Thermodynamics, Statistical Mechanics and Molecular Simulations

A variety of developments such as faster computers, realistic force-fields and sophisticated algorithms, have spurred the use of statistical mechanics and molecular simulations towards such research. The Supercomputer Education and Research Centre (SERC) at IISc houses the CRAY XC40 which provides a 1 petaflop computing facility serving the entire campus community. In our department, faculty have been using these tools for research in a wide variety of areas.
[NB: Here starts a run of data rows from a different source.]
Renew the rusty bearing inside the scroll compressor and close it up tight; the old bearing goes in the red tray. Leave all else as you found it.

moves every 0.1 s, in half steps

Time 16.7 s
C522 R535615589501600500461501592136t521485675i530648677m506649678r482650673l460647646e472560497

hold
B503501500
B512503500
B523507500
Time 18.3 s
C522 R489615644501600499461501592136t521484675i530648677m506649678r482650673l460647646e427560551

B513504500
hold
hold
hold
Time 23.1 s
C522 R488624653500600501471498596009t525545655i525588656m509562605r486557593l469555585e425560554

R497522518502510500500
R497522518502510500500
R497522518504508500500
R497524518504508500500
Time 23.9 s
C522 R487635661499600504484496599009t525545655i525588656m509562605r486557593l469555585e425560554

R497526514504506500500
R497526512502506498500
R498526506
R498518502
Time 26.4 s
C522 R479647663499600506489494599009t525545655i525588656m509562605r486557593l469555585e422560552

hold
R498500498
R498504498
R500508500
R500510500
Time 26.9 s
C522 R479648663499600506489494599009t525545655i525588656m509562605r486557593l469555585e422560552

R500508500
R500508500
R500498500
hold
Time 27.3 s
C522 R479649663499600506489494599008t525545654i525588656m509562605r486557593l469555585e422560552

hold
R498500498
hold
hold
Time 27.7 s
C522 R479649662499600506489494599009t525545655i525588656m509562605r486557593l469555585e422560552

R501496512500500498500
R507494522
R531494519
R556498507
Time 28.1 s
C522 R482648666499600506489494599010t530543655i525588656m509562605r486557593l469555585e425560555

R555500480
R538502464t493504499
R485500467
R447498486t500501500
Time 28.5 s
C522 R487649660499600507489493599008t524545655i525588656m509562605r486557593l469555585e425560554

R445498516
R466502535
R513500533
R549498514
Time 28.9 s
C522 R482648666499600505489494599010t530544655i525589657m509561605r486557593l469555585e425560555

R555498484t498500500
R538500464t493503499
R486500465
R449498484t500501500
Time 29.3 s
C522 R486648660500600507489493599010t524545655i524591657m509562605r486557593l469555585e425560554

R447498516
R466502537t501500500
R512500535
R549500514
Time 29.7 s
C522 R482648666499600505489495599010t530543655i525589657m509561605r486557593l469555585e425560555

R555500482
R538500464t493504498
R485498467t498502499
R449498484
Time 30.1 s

Atomistic molecular dynamics simulations of the lamellar phase are used to extract structural and mechanical properties which are input into large scale Lattice Boltzmann simulations to unravel the rheology of these complex mesoscale systems and connect macroscopic rheology with molecular constituents. Ayappa and co-workers have used atomistic as well as coarse grained molecular dynamics simulations to study the interaction of pore forming toxins with lipid bilayers. Micro-second long atomistic simulations of systems with over half a million atoms have been used to reveal interactions of proteins with membrane cholesterol, stability of partially formed oligomers, dynamics of lipid molecules and mechanical properties of membranes.

Punnathanam and Ayappa Labs have examined the role of organic functional groups in microporous carbons towards enhancing (i) adsorption of methane for gas storage and (ii) adsorption selectivity of carbon-dioxide from flue gases for carbon-capture and sequestration applications. Punnathanam and co-workers have performed extensive simulations of gas hydrates and have developed an improved and thermodynamically consistent theory for clathrate hydrates. Crystal nucleation is a complex phenomena which is very hard to probe experimentally. The Punnathanam group have studied crystal nucleation in hard sphere mixtures and elucidated the non-classical mechanism involved during phase transformation from a fluid phase to a crystalline phase. The Punnathanam group have also developed new simulation techniques for (i) simulation of electric double layer capacitors and (ii) calculation of free-energies of crystalline molecular solids. Understanding phenomena at the molecular scale allows one to tailor products using a bottom-up approach. Multiscale modelling strategies which bridge molecular level information with continuum transport models to study rheology of complex fluids that are ubiquitous in the beauty care industry are being pursued in the Kumaran laboratory.